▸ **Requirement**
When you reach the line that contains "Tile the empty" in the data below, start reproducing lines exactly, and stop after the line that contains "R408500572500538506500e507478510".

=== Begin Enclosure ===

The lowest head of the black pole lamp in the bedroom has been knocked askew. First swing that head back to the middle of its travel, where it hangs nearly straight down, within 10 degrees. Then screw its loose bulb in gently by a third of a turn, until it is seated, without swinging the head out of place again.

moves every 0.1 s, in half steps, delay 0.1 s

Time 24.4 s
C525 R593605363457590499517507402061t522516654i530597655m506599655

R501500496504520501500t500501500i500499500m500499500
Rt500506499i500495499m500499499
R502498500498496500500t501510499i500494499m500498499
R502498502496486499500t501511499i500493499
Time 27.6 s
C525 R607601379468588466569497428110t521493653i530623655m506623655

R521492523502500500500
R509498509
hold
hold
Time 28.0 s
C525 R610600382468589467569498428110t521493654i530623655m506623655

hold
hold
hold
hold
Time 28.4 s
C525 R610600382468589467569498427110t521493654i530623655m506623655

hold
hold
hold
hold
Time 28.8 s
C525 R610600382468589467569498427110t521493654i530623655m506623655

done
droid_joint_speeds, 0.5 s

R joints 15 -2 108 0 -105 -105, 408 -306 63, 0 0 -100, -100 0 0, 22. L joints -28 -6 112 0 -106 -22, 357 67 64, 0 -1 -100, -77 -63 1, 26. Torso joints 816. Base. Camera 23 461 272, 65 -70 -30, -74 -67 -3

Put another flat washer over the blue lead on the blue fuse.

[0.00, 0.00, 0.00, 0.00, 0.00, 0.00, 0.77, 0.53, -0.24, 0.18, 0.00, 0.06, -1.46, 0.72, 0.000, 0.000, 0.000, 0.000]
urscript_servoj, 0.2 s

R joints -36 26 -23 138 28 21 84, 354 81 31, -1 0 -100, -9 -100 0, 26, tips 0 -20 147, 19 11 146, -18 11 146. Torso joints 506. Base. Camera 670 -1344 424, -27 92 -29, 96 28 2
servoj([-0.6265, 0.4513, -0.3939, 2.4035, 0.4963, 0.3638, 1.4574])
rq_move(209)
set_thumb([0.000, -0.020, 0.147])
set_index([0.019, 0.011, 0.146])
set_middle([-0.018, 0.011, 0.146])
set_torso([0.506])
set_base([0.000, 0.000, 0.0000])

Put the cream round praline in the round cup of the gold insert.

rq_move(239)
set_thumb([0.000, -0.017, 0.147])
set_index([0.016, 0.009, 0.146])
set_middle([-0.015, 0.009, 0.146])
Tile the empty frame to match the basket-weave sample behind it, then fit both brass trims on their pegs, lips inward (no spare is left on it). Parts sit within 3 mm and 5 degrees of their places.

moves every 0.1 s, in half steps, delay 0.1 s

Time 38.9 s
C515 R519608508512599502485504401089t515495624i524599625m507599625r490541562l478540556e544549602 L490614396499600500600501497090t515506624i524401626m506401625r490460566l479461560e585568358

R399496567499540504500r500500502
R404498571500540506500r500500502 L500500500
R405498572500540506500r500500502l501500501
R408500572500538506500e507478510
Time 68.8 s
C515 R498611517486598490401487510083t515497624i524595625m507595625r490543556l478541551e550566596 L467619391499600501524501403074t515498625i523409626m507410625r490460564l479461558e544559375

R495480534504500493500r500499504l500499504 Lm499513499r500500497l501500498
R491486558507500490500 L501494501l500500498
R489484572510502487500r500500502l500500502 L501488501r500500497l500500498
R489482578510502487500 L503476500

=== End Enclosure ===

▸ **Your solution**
Tile the empty frame to match the basket-weave sample behind it, then fit both brass trims on their pegs, lips inward (no spare is left on it). Parts sit within 3 mm and 5 degrees of their places.

moves every 0.1 s, in half steps, delay 0.1 s

Time 38.9 s
C515 R519608508512599502485504401089t515495624i524599625m507599625r490541562l478540556e544549602 L490614396499600500600501497090t515506624i524401626m506401625r490460566l479461560e585568358

R399496567499540504500r500500502
R404498571500540506500r500500502 L500500500
R405498572500540506500r500500502l501500501
R408500572500538506500e507478510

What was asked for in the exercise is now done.